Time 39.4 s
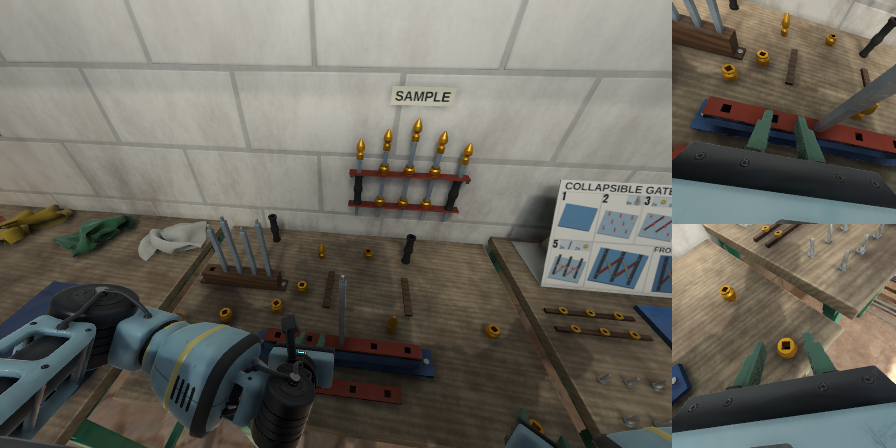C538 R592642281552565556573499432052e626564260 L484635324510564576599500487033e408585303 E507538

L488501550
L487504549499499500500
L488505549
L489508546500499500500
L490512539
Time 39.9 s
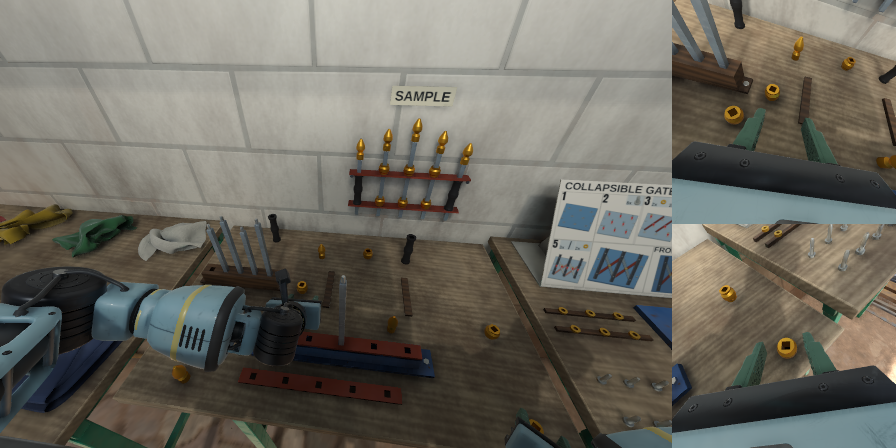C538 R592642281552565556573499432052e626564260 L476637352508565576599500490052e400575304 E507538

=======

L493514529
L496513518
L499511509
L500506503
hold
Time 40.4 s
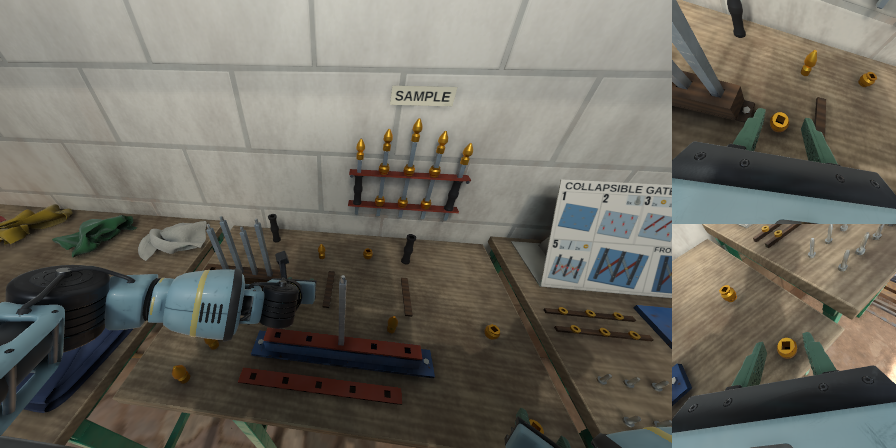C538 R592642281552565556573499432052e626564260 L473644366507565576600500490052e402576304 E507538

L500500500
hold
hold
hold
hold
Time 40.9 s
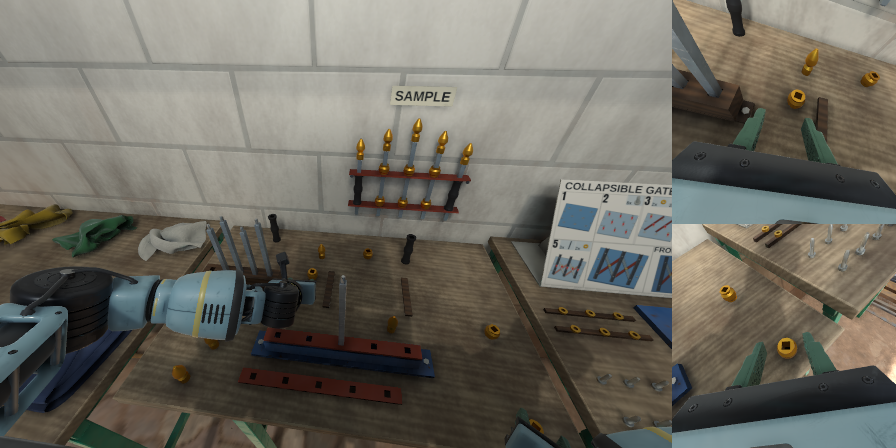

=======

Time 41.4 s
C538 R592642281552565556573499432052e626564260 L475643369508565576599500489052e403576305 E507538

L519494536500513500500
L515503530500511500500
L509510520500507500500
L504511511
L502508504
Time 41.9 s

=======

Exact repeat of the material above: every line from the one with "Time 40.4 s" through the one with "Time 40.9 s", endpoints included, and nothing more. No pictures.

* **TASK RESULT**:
Time 40.4 s
C538 R592642281552565556573499432052e626564260 L473644366507565576600500490052e402576304 E507538

L500500500
hold
hold
hold
hold
Time 40.9 s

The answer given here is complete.